People just don’t like the stock market, and they probably won’t for a long time.

Since the end of the financial crisis, individual investors have invested nearly nothing in the stock market in aggregate. Individual investors may be suffering a crisis of confidence, and retail buying may not be coming back any time soon.

“Look, it took over a decade of incredibly high dividend yields to bring people back to the stock market after the Great Depression,” Mike Thompson, head of S&P Global Market Intelligence’s Investment Advisory Services told Business Insider.

“It’s going to take years and years to get average investors back into stocks this time.”

This crisis of confidence also has shown up in investor sentiment surveys, according to the analysts at Bespoke Investment Group.

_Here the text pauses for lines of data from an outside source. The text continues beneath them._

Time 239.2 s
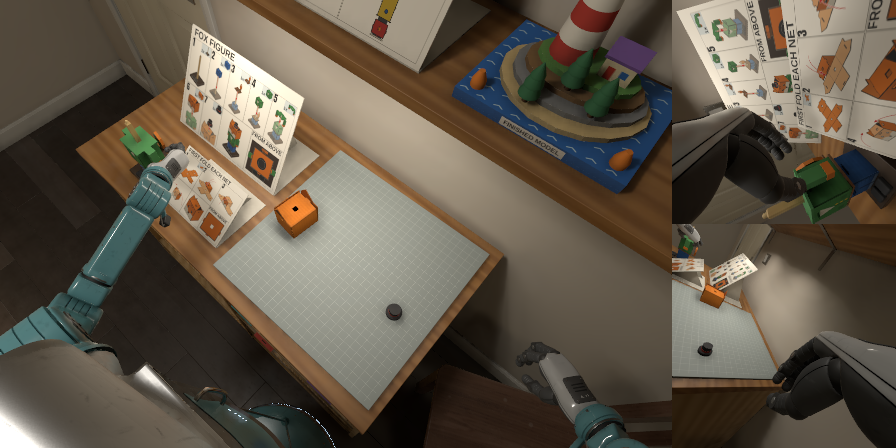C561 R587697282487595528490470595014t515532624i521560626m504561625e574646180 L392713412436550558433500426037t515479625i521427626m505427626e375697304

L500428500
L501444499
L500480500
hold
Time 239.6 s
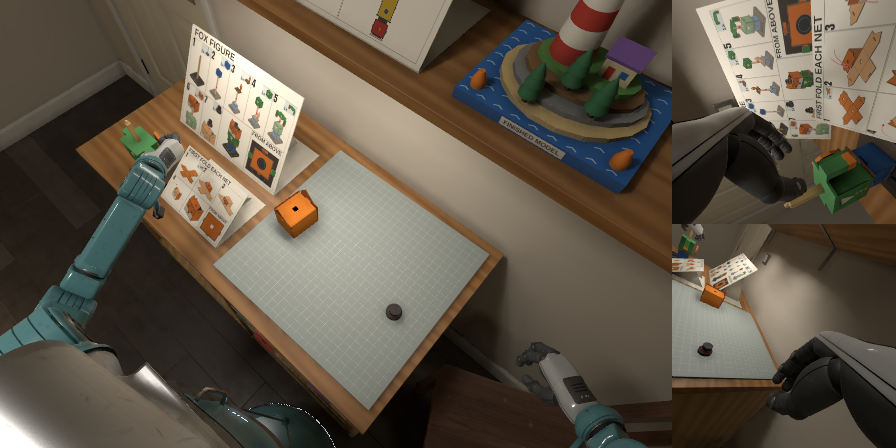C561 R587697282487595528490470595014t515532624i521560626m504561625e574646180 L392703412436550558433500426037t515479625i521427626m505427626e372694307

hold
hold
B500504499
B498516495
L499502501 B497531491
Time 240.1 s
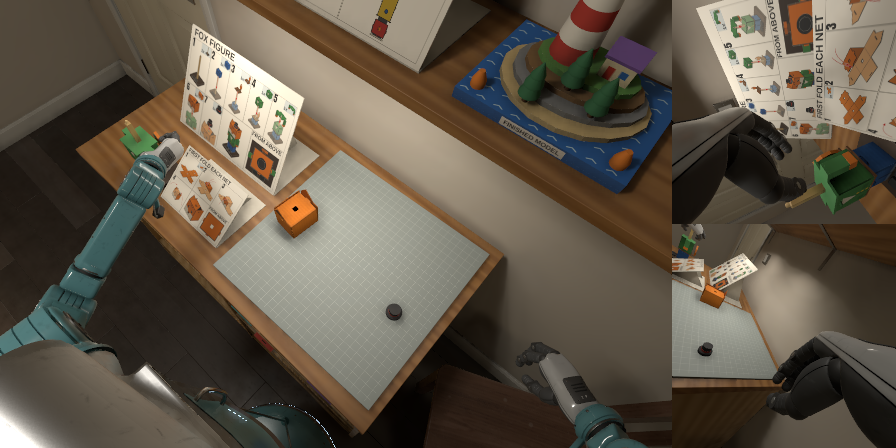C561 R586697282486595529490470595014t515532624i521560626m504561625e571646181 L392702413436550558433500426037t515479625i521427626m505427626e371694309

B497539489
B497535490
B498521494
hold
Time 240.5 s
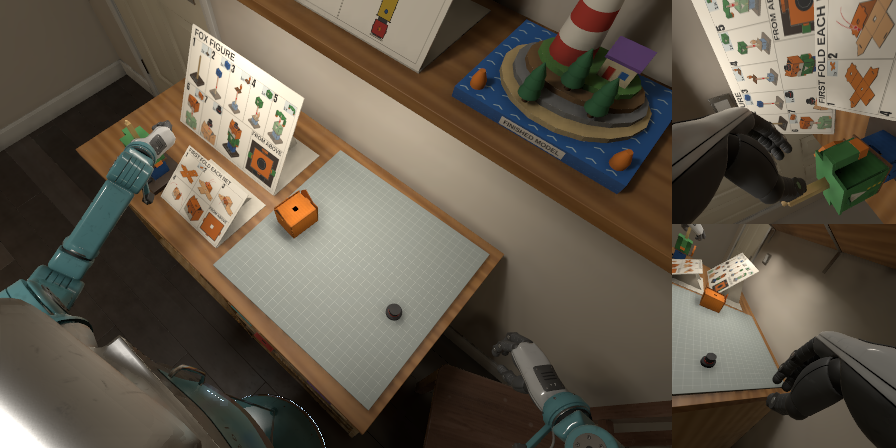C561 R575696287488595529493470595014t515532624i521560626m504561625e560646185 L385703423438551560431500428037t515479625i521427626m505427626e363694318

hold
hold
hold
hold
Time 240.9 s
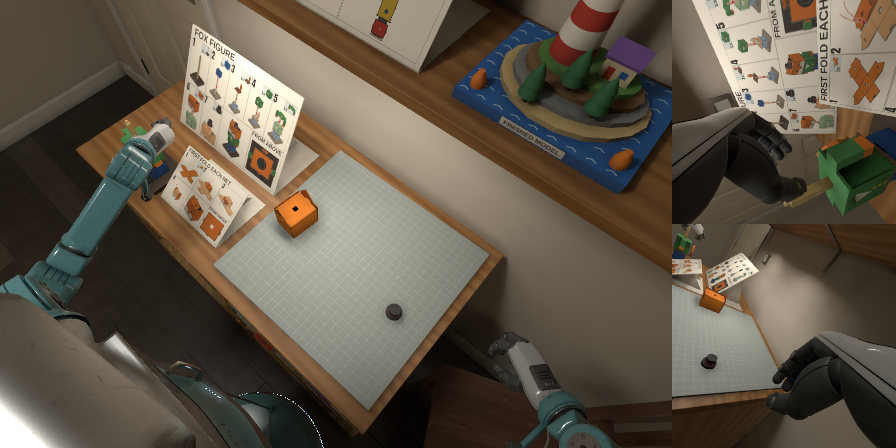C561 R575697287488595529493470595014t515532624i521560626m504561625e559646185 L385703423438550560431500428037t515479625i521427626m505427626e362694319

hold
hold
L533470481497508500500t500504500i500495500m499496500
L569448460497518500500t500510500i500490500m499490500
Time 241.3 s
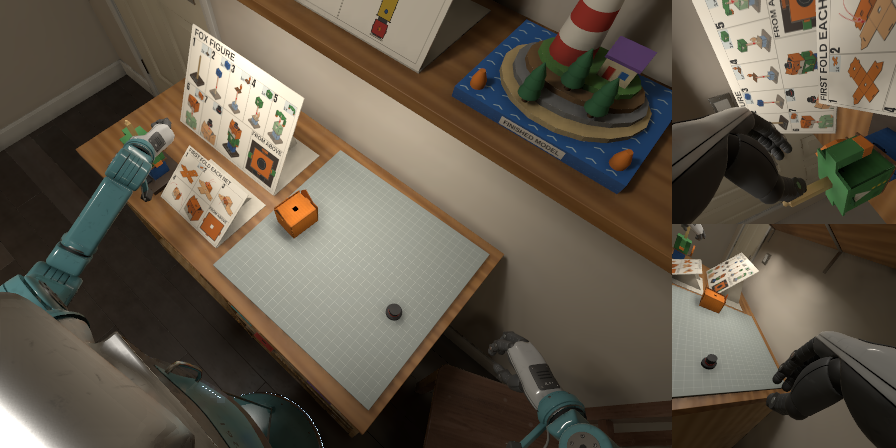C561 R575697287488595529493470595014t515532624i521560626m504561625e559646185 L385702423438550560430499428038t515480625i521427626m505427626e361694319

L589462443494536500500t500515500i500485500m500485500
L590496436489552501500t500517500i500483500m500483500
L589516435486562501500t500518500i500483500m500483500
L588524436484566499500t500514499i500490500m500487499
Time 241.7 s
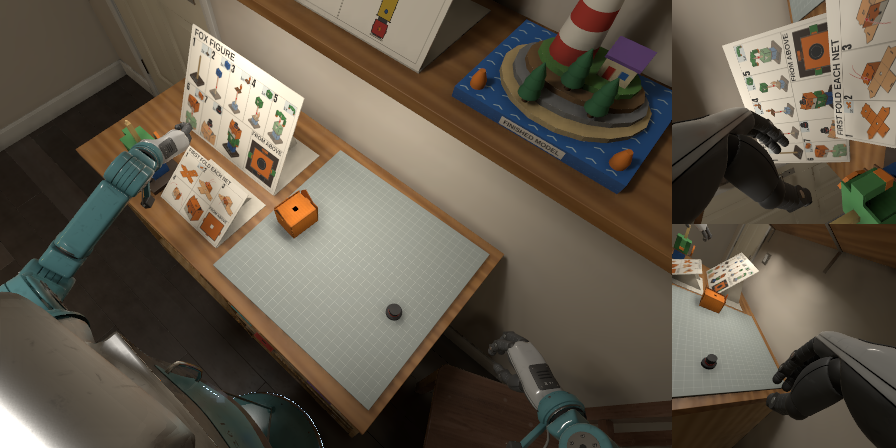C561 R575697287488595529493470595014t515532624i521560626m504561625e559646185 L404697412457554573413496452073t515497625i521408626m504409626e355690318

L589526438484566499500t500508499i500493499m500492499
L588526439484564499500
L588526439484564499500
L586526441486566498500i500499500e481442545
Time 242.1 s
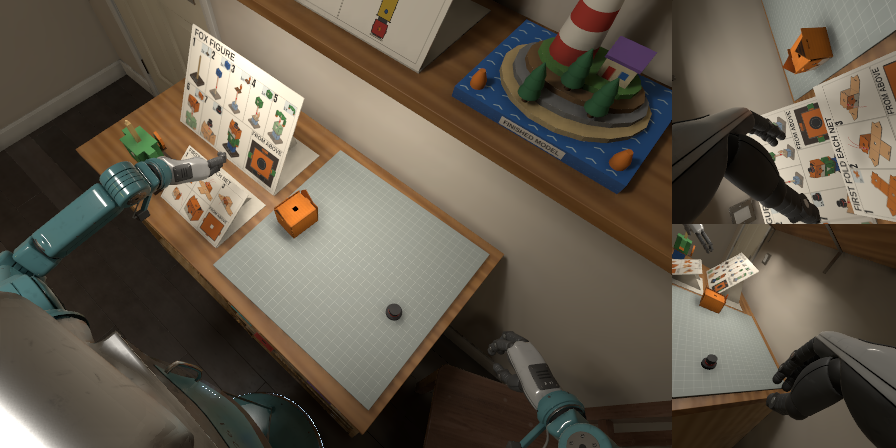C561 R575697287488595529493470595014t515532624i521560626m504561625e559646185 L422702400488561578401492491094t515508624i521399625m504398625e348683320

“Since the end of the financial crisis in 2009, our view has been that it’s going to take decades, not months or years, for individual investors to fully trust the market again,” said a note circulated by Bespoke on Wednesday.

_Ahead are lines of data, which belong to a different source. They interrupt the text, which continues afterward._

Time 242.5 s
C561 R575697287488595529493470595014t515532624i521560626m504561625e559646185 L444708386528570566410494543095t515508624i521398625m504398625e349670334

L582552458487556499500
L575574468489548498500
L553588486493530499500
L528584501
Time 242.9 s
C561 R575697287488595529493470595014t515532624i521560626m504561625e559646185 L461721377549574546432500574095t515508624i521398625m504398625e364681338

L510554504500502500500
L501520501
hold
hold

“This view has certainly played out during the current bull market, because over the last seven years we have yet to see any individual investor sentiment readings turn excessively bullish.”

Bespoke came to the conclusion by measuring the difference in the proportions of bullish institutional and individual investors in Yale’s investor sentiment survey. Since the middle of the last decade, individual sentiment has generally run below that of institutions, meaning wealthy individual investors are more worried about the market than large scale fund managers.

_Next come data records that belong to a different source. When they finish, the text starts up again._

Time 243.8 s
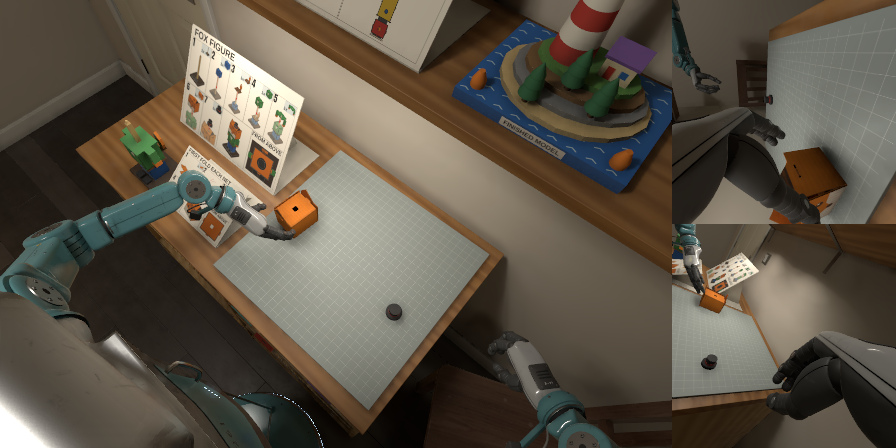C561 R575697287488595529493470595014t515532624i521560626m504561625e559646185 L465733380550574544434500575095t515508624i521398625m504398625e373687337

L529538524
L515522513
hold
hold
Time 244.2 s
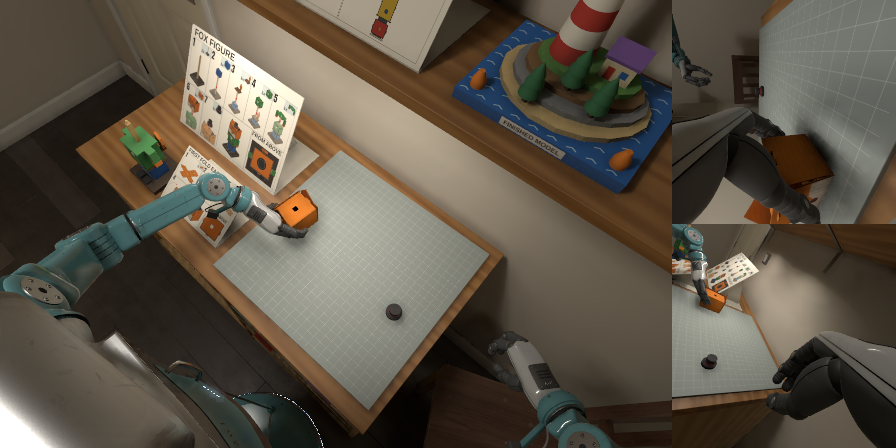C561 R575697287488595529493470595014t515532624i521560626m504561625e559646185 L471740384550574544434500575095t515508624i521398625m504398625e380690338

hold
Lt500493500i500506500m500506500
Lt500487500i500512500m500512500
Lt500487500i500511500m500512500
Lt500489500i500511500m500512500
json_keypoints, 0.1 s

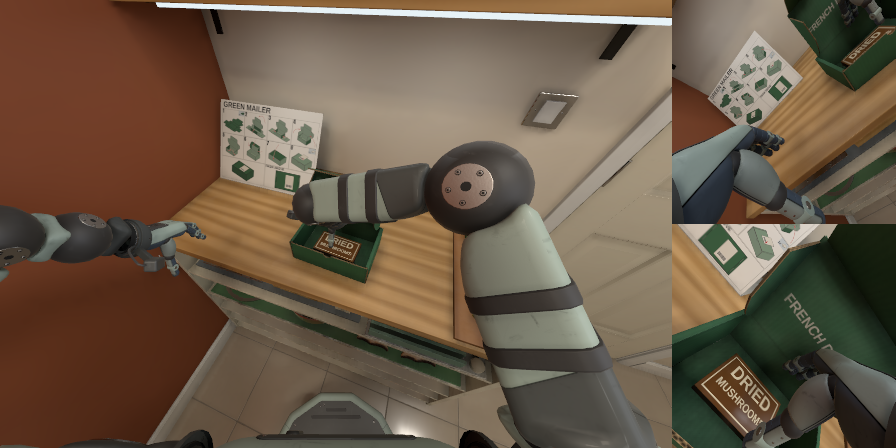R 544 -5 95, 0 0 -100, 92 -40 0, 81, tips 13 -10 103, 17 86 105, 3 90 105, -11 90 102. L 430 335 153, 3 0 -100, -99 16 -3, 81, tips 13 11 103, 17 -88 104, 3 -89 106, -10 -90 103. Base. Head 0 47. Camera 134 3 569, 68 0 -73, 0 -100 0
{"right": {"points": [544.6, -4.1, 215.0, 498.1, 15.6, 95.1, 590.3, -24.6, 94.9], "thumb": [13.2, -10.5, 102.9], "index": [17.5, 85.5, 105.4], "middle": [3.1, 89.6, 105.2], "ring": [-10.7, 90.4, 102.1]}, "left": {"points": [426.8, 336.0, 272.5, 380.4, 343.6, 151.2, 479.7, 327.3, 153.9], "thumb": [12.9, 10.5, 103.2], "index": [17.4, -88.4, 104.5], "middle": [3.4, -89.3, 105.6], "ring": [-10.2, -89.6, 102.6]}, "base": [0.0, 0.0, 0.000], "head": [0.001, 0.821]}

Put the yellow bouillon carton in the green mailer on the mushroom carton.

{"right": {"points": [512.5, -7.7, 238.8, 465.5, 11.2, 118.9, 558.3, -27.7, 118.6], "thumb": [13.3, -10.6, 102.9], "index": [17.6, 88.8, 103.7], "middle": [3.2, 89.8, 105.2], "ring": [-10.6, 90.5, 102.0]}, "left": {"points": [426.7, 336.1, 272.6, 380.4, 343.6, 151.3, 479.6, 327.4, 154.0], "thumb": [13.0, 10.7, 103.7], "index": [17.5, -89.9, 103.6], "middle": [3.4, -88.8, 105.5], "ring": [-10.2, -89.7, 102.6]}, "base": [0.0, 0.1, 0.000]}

“It appears that all of the lost money from the Dot Com bubble and the Financial Crisis has permanently scarred a generation of individual investors, and only time and a new generation will be able to change this dynamic,” said the note.

In Bespoke’s assessment, this is a phenomenon that could persist until the old guard gives way to investors that have fewer traumatic memories of the crisis. According to Thompson, it won’t be quite as hard as that, but a long period of stock price growth along with serious incentives similar to the dividend growth seen after the Great Depression would be needed.

Either way it seems that mum and pop investors are wary of dipping their toes in the stock market waters, and it’s unlikely they are going to be taking a dip any time soon.